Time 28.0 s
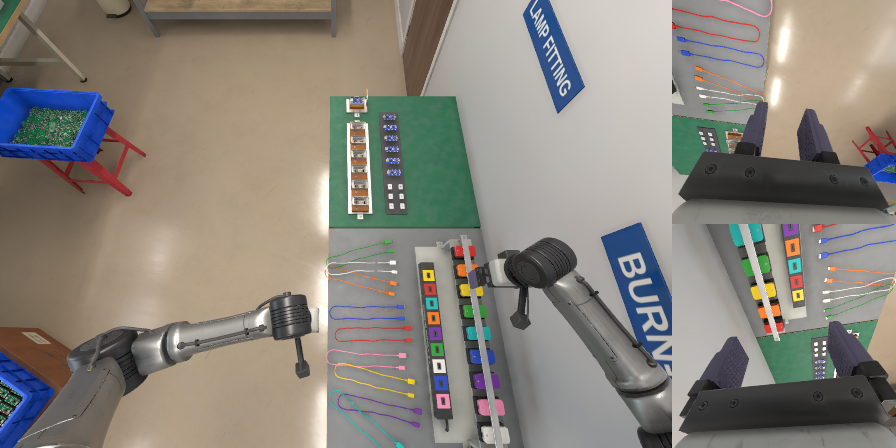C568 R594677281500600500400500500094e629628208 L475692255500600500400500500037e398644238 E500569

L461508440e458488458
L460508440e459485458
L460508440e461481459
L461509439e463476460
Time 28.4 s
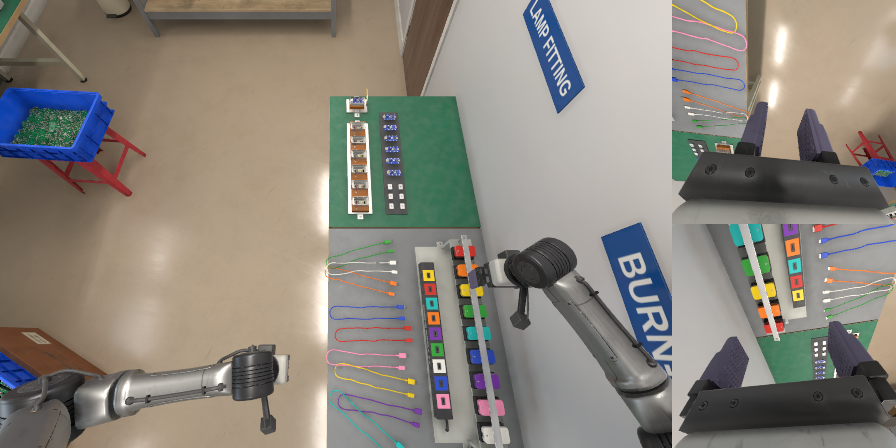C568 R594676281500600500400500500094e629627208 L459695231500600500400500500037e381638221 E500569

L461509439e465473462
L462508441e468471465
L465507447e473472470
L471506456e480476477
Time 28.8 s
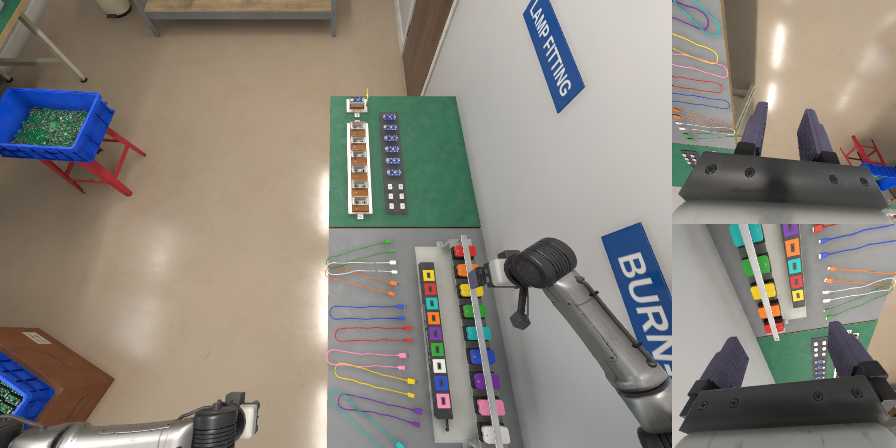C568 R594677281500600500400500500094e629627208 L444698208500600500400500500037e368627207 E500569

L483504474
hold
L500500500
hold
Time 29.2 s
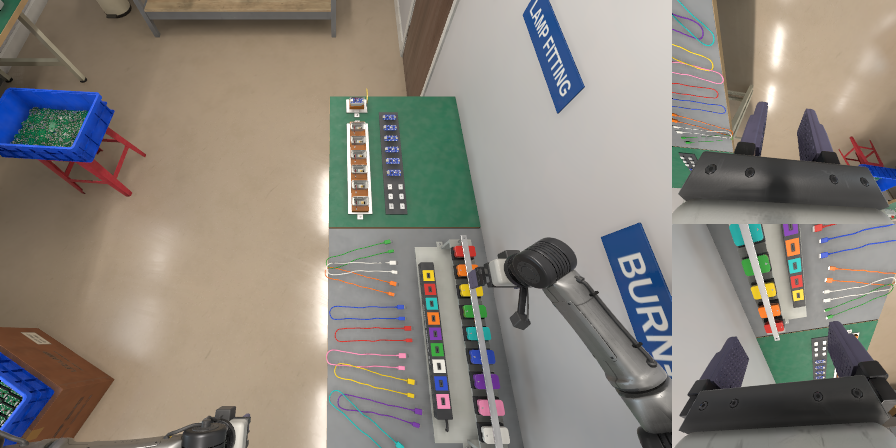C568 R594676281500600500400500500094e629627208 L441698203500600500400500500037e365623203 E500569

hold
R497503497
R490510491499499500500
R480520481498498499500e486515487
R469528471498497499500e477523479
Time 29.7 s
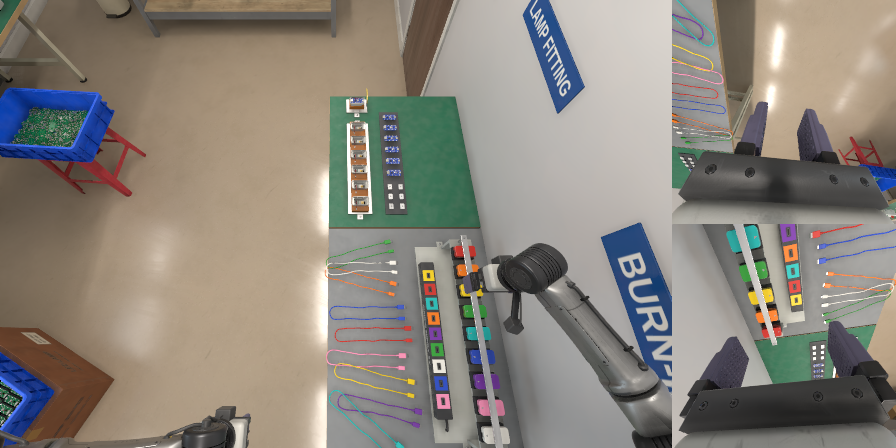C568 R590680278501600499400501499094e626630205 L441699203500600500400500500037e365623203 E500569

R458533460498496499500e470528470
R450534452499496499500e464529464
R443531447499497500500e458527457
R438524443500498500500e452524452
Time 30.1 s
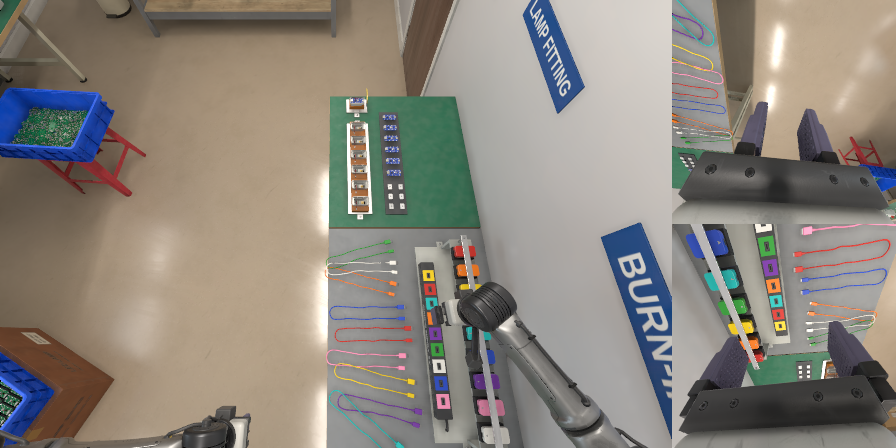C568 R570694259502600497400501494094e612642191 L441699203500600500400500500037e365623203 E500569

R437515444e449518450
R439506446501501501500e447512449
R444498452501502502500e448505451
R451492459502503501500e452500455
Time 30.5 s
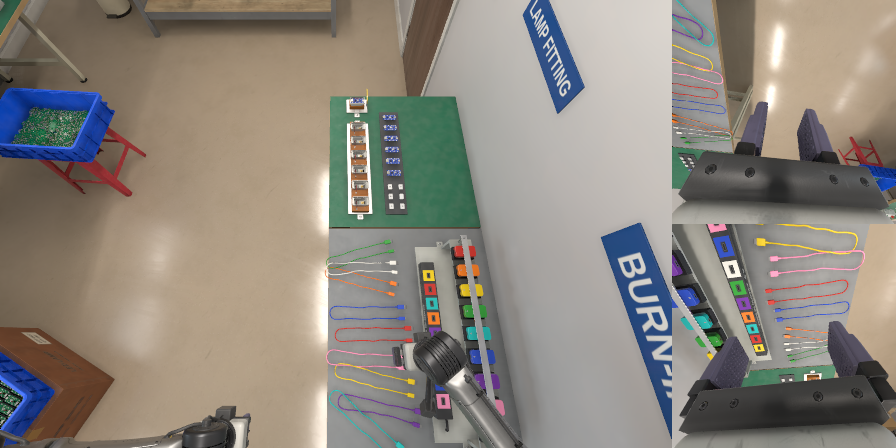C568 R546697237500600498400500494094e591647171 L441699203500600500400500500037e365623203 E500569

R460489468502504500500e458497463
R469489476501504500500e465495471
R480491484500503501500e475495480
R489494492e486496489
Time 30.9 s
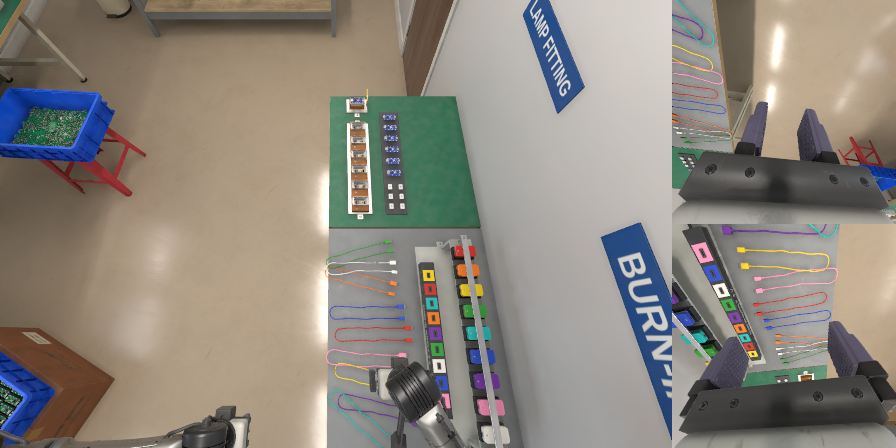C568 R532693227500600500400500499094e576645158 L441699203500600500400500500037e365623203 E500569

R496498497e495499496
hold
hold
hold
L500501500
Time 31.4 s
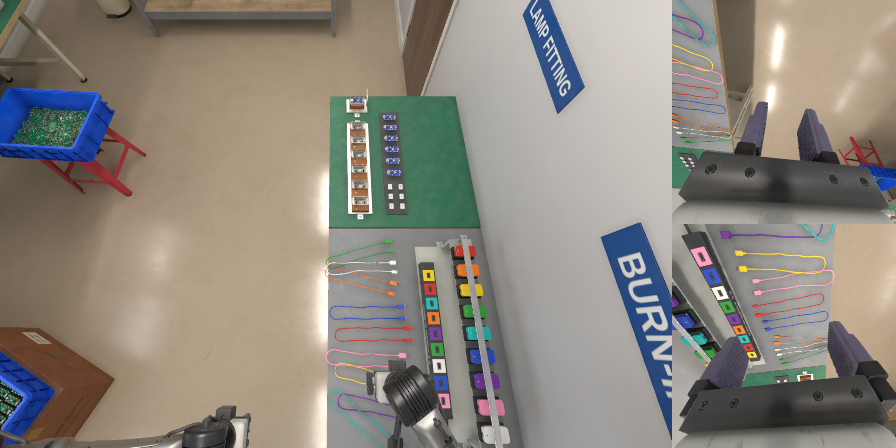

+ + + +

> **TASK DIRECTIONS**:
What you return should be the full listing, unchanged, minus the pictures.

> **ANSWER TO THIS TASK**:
Time 28.0 s
C568 R594677281500600500400500500094e629628208 L475692255500600500400500500037e398644238 E500569

L461508440e458488458
L460508440e459485458
L460508440e461481459
L461509439e463476460
Time 28.4 s
C568 R594676281500600500400500500094e629627208 L459695231500600500400500500037e381638221 E500569

L461509439e465473462
L462508441e468471465
L465507447e473472470
L471506456e480476477
Time 28.8 s
C568 R594677281500600500400500500094e629627208 L444698208500600500400500500037e368627207 E500569

L483504474
hold
L500500500
hold
Time 29.2 s
C568 R594676281500600500400500500094e629627208 L441698203500600500400500500037e365623203 E500569

hold
R497503497
R490510491499499500500
R480520481498498499500e486515487
R469528471498497499500e477523479
Time 29.7 s
C568 R590680278501600499400501499094e626630205 L441699203500600500400500500037e365623203 E500569

R458533460498496499500e470528470
R450534452499496499500e464529464
R443531447499497500500e458527457
R438524443500498500500e452524452
Time 30.1 s
C568 R570694259502600497400501494094e612642191 L441699203500600500400500500037e365623203 E500569

R437515444e449518450
R439506446501501501500e447512449
R444498452501502502500e448505451
R451492459502503501500e452500455
Time 30.5 s
C568 R546697237500600498400500494094e591647171 L441699203500600500400500500037e365623203 E500569

R460489468502504500500e458497463
R469489476501504500500e465495471
R480491484500503501500e475495480
R489494492e486496489
Time 30.9 s
C568 R532693227500600500400500499094e576645158 L441699203500600500400500500037e365623203 E500569

R496498497e495499496
hold
hold
hold
L500501500
Time 31.4 s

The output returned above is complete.